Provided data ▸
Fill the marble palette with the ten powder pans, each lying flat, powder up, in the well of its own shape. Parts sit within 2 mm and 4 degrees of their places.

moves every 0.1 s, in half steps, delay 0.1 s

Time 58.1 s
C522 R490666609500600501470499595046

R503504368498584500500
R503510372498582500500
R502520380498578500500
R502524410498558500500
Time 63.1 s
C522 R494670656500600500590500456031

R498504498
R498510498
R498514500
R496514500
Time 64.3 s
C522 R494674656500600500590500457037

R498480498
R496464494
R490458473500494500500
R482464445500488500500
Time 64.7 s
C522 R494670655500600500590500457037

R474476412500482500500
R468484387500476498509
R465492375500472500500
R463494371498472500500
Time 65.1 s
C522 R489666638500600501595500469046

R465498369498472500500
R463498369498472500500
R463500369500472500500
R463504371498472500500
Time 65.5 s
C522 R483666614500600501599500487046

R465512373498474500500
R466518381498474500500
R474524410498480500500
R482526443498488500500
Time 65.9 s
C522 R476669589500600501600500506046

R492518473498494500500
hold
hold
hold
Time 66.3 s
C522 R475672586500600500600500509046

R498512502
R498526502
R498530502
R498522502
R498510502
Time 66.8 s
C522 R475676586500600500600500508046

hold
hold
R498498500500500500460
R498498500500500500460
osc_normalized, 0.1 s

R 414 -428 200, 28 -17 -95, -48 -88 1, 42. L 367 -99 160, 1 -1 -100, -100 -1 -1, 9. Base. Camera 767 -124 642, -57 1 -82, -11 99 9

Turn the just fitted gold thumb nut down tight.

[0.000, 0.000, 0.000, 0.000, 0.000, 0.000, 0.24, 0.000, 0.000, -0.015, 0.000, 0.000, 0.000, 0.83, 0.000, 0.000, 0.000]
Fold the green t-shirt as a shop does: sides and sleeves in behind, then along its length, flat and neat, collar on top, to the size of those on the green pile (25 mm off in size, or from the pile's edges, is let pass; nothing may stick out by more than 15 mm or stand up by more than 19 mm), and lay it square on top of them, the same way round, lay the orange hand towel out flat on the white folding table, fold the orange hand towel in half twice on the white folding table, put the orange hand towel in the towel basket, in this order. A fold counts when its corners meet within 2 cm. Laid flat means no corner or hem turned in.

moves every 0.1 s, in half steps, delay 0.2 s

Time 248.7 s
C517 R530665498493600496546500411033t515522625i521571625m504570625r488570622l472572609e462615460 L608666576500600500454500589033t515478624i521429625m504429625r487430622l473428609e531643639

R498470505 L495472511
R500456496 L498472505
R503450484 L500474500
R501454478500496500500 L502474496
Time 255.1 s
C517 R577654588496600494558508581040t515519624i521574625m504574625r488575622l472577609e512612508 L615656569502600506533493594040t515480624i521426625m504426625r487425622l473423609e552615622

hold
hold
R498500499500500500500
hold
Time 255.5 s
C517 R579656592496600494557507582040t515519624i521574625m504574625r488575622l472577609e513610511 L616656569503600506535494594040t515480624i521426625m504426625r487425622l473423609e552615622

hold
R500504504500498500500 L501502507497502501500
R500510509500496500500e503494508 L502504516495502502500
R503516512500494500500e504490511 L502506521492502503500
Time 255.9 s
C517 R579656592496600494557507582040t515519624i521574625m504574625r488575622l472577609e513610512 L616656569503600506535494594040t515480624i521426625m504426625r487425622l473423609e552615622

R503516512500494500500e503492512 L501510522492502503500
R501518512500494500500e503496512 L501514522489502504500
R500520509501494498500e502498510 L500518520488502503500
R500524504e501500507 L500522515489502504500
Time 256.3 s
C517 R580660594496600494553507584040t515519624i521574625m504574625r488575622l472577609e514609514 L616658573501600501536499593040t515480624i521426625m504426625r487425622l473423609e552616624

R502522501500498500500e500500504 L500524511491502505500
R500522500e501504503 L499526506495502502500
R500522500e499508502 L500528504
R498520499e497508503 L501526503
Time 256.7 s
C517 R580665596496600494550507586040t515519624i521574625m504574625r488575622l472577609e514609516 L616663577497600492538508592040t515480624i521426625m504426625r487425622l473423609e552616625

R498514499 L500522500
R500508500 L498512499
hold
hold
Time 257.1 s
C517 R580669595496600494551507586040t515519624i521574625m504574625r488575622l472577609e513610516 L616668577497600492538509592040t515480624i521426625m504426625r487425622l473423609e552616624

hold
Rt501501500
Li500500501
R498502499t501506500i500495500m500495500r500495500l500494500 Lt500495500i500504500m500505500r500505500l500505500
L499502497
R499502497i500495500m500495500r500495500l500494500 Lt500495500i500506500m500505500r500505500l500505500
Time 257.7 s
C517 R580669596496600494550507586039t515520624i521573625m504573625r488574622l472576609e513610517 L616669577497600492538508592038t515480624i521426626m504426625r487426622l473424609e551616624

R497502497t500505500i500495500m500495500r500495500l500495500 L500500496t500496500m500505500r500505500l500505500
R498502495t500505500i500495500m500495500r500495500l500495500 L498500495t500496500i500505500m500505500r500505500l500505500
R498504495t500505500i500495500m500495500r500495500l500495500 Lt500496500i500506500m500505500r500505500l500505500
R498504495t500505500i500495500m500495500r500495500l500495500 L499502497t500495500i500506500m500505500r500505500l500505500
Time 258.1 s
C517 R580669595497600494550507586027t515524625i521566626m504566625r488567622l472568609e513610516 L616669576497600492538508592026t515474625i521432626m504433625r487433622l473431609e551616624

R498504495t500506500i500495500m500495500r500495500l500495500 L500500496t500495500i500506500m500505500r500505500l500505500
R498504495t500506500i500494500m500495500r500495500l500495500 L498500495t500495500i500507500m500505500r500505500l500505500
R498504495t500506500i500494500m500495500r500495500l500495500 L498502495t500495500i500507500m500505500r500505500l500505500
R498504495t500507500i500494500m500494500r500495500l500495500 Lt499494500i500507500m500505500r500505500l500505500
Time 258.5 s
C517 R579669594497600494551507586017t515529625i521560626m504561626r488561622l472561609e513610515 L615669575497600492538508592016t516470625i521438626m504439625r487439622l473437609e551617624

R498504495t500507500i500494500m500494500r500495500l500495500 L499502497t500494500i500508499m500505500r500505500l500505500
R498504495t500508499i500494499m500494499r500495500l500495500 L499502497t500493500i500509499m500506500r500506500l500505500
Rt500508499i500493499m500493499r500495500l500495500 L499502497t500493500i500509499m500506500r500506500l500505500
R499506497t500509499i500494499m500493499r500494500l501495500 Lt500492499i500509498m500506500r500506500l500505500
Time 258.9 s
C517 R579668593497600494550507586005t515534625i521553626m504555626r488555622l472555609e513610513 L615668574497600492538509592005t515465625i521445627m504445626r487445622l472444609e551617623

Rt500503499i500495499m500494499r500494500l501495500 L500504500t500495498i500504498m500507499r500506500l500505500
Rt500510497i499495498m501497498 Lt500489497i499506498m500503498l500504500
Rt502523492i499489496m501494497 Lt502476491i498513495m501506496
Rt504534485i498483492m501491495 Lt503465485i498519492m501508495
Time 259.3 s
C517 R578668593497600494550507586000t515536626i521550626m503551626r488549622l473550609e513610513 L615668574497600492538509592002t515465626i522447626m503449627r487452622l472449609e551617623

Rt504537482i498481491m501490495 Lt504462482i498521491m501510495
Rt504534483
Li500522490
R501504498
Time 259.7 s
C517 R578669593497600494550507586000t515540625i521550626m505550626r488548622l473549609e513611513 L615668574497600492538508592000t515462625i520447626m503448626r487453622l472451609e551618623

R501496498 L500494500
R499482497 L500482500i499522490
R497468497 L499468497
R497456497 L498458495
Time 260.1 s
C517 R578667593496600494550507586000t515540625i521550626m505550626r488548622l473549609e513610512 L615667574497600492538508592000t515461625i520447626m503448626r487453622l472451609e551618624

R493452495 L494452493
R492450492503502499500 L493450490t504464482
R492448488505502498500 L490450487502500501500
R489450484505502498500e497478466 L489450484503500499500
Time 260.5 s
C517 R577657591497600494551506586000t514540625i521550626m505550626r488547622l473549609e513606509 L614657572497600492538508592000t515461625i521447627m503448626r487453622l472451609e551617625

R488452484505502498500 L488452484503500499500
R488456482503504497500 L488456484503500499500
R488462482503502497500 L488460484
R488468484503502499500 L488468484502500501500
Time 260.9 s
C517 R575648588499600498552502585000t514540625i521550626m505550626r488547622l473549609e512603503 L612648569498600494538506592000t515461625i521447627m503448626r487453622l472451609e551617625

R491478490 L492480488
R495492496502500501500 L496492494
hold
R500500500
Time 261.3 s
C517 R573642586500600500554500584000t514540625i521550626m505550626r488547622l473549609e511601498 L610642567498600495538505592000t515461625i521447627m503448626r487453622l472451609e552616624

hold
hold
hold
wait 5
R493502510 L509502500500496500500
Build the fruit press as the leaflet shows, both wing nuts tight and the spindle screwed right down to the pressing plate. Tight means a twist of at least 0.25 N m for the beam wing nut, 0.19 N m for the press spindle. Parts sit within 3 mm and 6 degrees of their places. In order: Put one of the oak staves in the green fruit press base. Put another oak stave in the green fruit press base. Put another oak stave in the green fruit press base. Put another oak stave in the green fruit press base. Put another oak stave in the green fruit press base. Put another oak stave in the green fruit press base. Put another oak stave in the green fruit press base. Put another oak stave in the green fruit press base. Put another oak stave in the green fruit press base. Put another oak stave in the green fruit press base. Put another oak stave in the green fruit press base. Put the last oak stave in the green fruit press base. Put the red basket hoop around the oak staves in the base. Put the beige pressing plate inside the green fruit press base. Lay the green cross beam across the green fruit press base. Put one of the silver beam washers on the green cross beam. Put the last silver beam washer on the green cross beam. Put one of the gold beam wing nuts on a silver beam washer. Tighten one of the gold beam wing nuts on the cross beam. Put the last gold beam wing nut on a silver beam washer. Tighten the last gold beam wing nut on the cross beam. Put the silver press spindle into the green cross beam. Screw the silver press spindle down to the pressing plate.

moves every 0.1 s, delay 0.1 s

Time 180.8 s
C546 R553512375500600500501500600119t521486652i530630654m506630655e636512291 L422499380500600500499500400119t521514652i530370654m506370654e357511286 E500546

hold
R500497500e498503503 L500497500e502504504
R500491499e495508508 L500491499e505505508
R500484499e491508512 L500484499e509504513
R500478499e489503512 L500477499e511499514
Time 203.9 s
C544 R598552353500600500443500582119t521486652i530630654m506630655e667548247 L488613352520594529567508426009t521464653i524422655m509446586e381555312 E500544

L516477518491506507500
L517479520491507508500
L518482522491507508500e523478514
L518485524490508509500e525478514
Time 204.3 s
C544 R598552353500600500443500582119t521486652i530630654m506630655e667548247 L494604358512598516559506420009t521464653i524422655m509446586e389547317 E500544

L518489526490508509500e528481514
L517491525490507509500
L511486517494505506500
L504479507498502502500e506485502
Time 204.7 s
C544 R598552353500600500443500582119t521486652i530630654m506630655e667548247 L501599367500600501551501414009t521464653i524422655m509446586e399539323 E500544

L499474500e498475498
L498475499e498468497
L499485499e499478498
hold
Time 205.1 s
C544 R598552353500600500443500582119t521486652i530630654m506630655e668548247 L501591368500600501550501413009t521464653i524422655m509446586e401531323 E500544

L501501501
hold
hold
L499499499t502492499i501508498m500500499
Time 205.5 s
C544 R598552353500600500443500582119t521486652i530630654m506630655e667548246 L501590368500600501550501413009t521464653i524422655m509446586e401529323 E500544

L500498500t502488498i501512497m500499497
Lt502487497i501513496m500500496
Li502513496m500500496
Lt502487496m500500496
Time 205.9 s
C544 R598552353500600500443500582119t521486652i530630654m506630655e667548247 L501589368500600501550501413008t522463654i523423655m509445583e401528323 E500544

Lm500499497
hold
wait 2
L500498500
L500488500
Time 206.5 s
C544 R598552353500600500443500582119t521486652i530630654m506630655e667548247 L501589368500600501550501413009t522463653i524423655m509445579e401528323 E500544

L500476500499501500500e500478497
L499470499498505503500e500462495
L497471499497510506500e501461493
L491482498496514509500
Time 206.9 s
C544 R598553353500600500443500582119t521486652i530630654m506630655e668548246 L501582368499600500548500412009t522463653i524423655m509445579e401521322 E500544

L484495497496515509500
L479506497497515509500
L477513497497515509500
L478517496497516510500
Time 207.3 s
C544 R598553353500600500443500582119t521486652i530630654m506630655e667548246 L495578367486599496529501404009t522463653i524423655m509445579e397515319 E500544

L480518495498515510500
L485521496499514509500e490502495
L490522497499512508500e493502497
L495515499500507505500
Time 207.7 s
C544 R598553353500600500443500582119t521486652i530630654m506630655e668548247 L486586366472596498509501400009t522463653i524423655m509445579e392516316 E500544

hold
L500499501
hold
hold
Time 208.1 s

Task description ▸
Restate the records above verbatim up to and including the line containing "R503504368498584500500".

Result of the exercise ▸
Fill the marble palette with the ten powder pans, each lying flat, powder up, in the well of its own shape. Parts sit within 2 mm and 4 degrees of their places.

moves every 0.1 s, in half steps, delay 0.1 s

Time 58.1 s
C522 R490666609500600501470499595046

R503504368498584500500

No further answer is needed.